Am I at all entertained or tickled by the humiliating new details reported about the very creepy online activity of anti-Trump activist and Lincoln Project co-founder John Weaver? Nope.
But that doesn’t mean there isn’t something to learn from it!
The New York Times reported Sunday that Weaver, who has a professional history advising high-profile Republicans such as the late Sen. John McCain and former Ohio Gov. John Kasich, also has a long history sending unsolicited sexual messages to young men online. One of the men was as young as 14 when the contact with Weaver began. In total, 21 men said this happened to them.
Making things worse for Weaver, who is a father and married to a woman, is that there appeared to be a pattern wherein he would suggest helping his targets with professional opportunities in politics in exchange for an intimate relationship.
“Help you other times,” he said in one message, according to the report. “Give advice, counsel, help with bills. You help me … sensually.”
None of the men accused Weaver of anything illegal, and he has said he believed that the conversations were consensual.

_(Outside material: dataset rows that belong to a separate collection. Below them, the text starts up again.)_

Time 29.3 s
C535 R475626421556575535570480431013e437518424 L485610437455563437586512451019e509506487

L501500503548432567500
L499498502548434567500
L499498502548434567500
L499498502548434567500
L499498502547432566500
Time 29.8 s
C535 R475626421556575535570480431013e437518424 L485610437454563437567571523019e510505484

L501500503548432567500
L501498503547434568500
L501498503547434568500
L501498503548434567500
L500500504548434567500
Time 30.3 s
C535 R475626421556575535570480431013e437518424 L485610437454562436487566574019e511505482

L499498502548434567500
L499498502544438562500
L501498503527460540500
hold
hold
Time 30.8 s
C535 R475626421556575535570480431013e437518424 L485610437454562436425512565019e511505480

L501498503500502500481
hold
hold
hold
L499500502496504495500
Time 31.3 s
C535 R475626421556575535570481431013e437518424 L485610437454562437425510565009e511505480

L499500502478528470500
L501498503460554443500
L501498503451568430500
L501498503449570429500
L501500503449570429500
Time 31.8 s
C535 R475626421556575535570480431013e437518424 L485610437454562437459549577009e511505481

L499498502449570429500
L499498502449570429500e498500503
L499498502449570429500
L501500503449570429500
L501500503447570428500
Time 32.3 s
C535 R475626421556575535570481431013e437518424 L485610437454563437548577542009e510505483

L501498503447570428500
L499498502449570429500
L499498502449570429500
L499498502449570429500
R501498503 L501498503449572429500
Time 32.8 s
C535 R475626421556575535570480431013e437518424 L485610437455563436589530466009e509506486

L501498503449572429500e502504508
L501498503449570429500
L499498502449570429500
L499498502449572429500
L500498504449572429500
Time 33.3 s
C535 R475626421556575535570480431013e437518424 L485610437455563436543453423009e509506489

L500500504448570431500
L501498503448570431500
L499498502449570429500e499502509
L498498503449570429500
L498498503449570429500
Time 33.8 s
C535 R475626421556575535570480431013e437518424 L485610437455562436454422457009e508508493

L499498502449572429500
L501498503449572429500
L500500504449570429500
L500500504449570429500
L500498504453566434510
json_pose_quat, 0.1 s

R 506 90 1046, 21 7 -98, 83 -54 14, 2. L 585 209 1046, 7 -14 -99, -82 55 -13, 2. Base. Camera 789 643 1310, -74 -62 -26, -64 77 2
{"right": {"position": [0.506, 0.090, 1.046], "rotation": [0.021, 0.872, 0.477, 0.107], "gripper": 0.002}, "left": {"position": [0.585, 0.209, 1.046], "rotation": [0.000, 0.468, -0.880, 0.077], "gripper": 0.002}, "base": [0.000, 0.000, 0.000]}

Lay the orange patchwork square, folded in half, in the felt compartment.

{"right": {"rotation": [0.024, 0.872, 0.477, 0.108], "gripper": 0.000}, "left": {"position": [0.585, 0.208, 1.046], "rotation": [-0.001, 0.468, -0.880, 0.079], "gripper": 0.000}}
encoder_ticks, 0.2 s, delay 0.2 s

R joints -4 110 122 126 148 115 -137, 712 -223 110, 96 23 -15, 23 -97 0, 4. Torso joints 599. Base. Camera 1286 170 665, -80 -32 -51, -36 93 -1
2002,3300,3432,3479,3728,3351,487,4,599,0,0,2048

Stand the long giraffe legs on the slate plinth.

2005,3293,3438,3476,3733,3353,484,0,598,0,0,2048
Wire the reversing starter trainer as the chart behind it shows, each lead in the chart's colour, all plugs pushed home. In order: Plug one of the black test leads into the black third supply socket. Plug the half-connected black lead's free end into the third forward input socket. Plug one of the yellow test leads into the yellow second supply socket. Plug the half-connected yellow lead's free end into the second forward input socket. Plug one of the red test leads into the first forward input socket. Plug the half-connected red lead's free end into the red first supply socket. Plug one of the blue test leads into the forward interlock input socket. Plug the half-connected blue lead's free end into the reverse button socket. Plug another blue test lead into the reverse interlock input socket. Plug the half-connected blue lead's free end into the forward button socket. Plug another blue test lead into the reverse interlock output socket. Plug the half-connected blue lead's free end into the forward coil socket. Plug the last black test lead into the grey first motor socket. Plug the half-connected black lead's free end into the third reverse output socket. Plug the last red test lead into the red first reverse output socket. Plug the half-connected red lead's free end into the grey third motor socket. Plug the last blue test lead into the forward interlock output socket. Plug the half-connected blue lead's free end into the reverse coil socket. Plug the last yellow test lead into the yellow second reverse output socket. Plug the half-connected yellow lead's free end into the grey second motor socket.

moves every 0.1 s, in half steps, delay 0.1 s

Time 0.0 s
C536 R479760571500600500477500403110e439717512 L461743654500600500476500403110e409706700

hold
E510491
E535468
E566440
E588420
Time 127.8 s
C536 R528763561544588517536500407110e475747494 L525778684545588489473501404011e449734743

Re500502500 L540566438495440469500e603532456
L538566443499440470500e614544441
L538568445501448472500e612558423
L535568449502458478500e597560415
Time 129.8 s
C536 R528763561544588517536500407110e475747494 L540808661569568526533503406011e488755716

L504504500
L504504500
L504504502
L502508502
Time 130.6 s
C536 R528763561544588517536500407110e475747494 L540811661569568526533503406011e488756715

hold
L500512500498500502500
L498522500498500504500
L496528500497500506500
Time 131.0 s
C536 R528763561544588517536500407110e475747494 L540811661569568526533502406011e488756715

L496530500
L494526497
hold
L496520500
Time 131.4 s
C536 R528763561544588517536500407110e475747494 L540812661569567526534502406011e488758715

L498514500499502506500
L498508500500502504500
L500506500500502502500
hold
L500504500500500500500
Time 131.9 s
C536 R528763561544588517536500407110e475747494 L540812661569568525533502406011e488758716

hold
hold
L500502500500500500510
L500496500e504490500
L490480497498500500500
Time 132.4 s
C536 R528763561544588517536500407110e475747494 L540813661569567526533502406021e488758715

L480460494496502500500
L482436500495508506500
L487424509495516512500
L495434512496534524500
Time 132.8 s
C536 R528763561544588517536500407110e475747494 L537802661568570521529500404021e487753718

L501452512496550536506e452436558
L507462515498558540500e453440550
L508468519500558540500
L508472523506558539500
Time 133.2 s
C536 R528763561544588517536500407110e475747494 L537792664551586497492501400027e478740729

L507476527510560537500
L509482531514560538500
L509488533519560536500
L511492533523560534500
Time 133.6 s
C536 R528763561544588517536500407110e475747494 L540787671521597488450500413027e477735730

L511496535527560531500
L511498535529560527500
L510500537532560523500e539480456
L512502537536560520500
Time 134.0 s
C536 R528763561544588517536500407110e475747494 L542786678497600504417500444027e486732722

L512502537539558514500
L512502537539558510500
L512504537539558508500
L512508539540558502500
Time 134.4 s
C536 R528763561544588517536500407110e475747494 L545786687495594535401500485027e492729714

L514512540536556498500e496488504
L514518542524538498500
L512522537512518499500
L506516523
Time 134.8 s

But what makes the whole sleazy affair important is that it serves as a reminder that the people who claim to be the guardians of virtue are the ones we have to be most concerned about.
The entire point of the Lincoln Project is to oppose former President Donald Trump and all Republicans who the founders and leaders deem morally reprehensible.
The people who make up the organization, including the perpetually angry Rick Wilson, have spent the last four years lecturing everyone on how repugnant Trump and his supporters are. It was people like Wilson and Weaver who held the keys to all that is pure in American democracy.
Well, we see that’s not true, as has often turned out to be the case with the loudest voices to complain that Trump morally degraded us all. They’re either just as bad or worse while pretending to be something else.
John Weaver helps us remember that.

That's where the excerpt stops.